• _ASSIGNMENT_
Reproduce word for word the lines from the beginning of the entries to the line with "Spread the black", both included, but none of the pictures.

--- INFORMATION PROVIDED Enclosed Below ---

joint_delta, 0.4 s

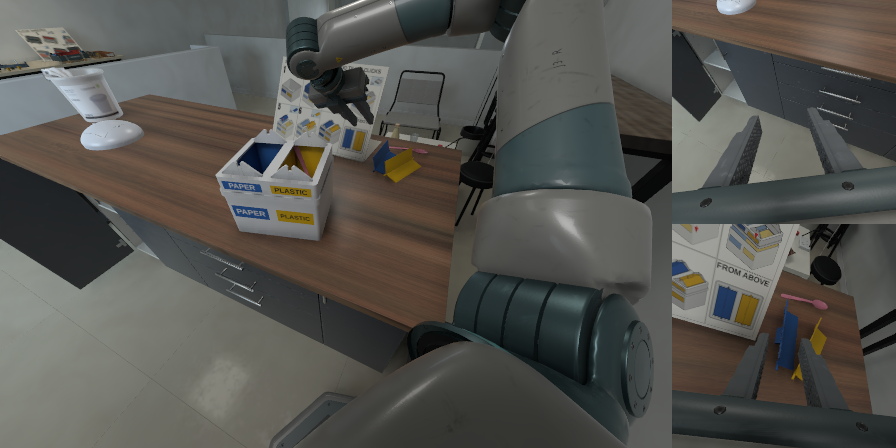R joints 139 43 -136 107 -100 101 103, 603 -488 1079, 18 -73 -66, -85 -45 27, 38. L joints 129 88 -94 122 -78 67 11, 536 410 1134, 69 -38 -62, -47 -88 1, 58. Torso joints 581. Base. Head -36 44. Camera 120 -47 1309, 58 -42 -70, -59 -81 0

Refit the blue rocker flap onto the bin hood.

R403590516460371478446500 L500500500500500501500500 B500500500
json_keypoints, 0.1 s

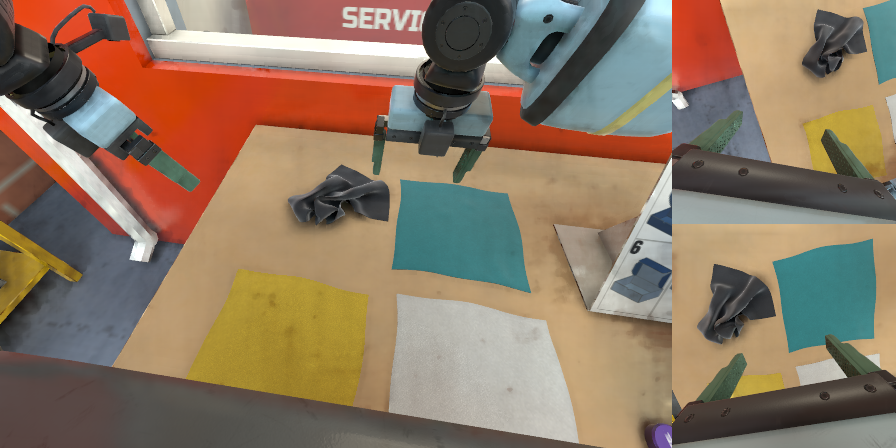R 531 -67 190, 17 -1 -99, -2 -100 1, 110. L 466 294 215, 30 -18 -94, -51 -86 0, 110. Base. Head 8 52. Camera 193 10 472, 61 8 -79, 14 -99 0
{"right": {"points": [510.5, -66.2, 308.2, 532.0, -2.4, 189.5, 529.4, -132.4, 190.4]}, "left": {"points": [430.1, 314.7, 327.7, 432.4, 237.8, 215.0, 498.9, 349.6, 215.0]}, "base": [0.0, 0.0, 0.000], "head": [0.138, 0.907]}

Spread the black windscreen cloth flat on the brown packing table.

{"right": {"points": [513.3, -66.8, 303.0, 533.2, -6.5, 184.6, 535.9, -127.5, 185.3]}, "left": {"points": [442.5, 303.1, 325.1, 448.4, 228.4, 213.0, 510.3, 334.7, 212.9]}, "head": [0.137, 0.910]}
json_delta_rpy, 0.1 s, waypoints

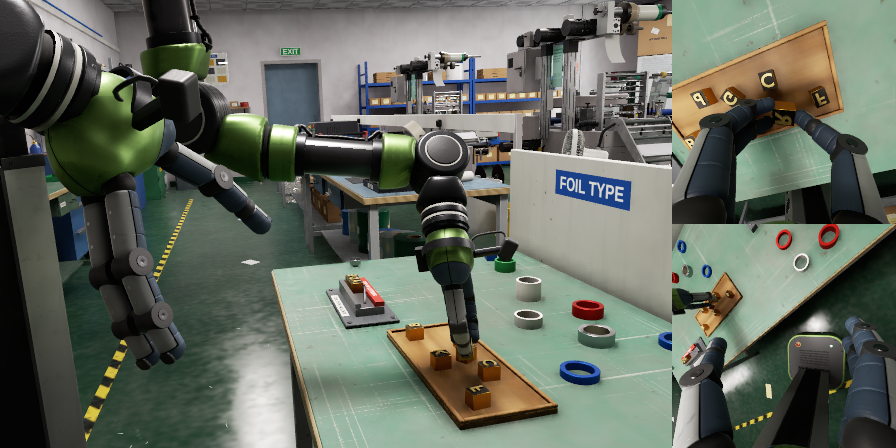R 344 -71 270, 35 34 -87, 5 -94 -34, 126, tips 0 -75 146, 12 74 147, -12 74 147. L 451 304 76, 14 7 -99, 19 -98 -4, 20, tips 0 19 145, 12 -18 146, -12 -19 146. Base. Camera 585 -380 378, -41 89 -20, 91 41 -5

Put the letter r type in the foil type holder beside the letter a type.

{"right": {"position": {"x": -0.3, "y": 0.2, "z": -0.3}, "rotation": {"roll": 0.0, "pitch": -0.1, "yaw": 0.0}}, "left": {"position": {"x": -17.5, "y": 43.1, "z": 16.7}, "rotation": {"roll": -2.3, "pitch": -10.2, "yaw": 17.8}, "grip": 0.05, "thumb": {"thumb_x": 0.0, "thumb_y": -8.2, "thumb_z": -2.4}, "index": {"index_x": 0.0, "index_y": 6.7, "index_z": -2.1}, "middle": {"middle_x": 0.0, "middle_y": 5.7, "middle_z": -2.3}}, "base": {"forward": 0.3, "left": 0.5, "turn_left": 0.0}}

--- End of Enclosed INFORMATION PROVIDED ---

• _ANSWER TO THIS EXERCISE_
joint_delta, 0.4 s

R joints 139 43 -136 107 -100 101 103, 603 -488 1079, 18 -73 -66, -85 -45 27, 38. L joints 129 88 -94 122 -78 67 11, 536 410 1134, 69 -38 -62, -47 -88 1, 58. Torso joints 581. Base. Head -36 44. Camera 120 -47 1309, 58 -42 -70, -59 -81 0

Refit the blue rocker flap onto the bin hood.

R403590516460371478446500 L500500500500500501500500 B500500500
json_keypoints, 0.1 s

R 531 -67 190, 17 -1 -99, -2 -100 1, 110. L 466 294 215, 30 -18 -94, -51 -86 0, 110. Base. Head 8 52. Camera 193 10 472, 61 8 -79, 14 -99 0
{"right": {"points": [510.5, -66.2, 308.2, 532.0, -2.4, 189.5, 529.4, -132.4, 190.4]}, "left": {"points": [430.1, 314.7, 327.7, 432.4, 237.8, 215.0, 498.9, 349.6, 215.0]}, "base": [0.0, 0.0, 0.000], "head": [0.138, 0.907]}

Spread the black windscreen cloth flat on the brown packing table.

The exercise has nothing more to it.